Para interpretar de una manera objetiva el modelo de desarrollo de la República Dominicana, es necesario recurrir al marco histórico como referencia para poder realizar comparaciones entre varias etapas que han caracterizado la dinámica de la actividad económica. Sin lugar a dudas, la evolución de la economía dominicana y su modelo desarrollo, incluso sectorial, han estado íntimamente vinculados a la situación politica.

Las transformaciones más significativas de la historia económica contemporánea de la Republica dominicana se iniciaron en 1997 con la aplicación de las reformas estructurales de inicio de los noventas que estuvieron inconclusas.

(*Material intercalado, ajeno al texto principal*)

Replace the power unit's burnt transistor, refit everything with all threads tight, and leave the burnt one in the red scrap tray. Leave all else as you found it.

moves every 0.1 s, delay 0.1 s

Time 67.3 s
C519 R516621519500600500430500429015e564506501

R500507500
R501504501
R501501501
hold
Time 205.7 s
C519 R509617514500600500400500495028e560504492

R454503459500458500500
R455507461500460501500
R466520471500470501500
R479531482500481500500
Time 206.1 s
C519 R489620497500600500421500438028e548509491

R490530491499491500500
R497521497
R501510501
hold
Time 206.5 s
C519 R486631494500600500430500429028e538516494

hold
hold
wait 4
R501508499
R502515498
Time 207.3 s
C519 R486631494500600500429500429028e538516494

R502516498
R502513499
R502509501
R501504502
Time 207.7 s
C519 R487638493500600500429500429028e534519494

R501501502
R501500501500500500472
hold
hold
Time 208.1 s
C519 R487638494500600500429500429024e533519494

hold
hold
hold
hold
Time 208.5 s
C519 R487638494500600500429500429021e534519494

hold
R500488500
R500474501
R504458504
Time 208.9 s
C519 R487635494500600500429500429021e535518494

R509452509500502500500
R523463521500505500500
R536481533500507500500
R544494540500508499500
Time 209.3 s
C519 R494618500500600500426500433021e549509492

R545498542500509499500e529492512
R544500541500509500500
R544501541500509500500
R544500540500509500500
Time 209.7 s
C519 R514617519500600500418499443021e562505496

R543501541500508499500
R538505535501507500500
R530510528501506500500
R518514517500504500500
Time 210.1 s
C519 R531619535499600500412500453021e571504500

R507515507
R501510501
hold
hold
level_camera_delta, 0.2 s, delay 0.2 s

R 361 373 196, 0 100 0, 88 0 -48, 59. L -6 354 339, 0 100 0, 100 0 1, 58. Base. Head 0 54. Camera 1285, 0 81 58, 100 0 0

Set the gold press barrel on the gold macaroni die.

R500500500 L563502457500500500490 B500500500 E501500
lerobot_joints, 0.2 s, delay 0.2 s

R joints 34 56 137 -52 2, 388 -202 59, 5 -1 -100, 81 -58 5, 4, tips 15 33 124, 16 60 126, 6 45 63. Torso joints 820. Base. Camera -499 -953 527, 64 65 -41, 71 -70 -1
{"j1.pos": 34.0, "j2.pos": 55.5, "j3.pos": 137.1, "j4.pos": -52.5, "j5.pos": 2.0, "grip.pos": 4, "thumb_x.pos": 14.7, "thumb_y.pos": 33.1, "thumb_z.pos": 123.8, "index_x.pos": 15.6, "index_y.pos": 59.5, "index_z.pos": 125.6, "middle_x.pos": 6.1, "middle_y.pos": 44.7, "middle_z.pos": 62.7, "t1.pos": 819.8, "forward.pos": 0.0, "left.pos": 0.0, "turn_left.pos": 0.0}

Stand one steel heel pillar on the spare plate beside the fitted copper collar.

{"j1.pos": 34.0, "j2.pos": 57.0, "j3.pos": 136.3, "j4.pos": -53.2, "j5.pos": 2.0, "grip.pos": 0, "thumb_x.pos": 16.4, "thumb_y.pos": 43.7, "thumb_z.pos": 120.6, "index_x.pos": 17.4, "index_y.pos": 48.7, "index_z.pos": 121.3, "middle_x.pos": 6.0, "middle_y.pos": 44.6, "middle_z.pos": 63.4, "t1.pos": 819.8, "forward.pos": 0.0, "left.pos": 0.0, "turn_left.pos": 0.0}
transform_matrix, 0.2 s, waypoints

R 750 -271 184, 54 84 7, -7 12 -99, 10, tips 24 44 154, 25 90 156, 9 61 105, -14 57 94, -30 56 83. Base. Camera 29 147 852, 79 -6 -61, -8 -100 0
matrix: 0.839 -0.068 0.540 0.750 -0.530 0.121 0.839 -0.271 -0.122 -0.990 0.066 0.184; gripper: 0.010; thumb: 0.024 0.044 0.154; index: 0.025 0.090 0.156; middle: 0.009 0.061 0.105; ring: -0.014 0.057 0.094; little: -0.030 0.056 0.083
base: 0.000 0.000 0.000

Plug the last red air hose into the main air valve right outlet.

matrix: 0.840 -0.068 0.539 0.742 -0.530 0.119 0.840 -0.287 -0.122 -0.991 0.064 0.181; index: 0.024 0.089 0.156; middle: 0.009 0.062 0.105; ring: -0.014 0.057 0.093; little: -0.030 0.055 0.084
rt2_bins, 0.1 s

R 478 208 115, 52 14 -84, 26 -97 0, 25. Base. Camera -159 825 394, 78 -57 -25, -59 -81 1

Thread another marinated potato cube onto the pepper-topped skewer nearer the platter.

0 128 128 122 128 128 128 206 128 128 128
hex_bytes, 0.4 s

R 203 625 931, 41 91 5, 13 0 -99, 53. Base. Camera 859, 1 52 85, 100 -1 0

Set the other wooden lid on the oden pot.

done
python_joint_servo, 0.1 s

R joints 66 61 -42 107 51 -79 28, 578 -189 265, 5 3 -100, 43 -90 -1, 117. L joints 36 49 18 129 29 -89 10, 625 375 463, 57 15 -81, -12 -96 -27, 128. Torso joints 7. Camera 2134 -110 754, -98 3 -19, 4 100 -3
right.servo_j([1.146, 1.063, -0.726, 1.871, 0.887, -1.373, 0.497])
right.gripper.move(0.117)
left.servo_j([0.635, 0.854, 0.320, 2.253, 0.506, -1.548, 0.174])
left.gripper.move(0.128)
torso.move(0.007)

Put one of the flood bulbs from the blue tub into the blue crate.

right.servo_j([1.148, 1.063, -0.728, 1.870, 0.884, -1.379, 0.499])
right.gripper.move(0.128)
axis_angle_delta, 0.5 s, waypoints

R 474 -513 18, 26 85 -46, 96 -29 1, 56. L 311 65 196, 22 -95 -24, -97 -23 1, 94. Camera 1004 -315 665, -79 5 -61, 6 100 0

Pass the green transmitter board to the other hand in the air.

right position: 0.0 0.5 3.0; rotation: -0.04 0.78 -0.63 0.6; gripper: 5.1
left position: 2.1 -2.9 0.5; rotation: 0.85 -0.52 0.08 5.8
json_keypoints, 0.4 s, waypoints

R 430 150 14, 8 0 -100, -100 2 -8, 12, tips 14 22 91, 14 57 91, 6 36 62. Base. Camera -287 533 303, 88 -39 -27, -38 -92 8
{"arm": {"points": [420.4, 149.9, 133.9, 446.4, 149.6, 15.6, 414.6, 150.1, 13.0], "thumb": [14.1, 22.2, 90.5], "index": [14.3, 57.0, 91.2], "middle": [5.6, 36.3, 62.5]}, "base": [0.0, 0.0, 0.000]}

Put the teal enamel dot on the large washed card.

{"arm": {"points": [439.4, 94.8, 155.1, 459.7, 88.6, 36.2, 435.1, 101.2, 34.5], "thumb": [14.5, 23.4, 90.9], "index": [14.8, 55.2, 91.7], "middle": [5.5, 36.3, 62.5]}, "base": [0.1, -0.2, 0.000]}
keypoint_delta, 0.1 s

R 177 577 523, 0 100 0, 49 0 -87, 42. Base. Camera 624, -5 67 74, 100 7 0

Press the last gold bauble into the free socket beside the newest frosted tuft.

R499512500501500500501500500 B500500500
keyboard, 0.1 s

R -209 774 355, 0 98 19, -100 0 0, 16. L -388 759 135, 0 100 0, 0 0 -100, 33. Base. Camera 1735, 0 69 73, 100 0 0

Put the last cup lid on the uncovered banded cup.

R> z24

En efecto, los acontecimientos políticos se adoptan como criterio de periodicidad, esto así porque el siglo XX ha sido visto antes, durante y después de la época del dictador Trujillo y donde, generalizando, la sociedad dominicana del siglo XX le correspondió el paso de una sociedad rural, basada en la producción agrícola de plantación y auto-consumo, patriarcal y campestre, hacia una sociedad urbana basada en la producción industrial y de servicios, democrática, burguesa, desarrollista y modernista. Entre ambos momentos, existió un periodo de transición, en el que la dictadura determinó el conjunto de la vida económica y social, y la relación política fue la característica más notable.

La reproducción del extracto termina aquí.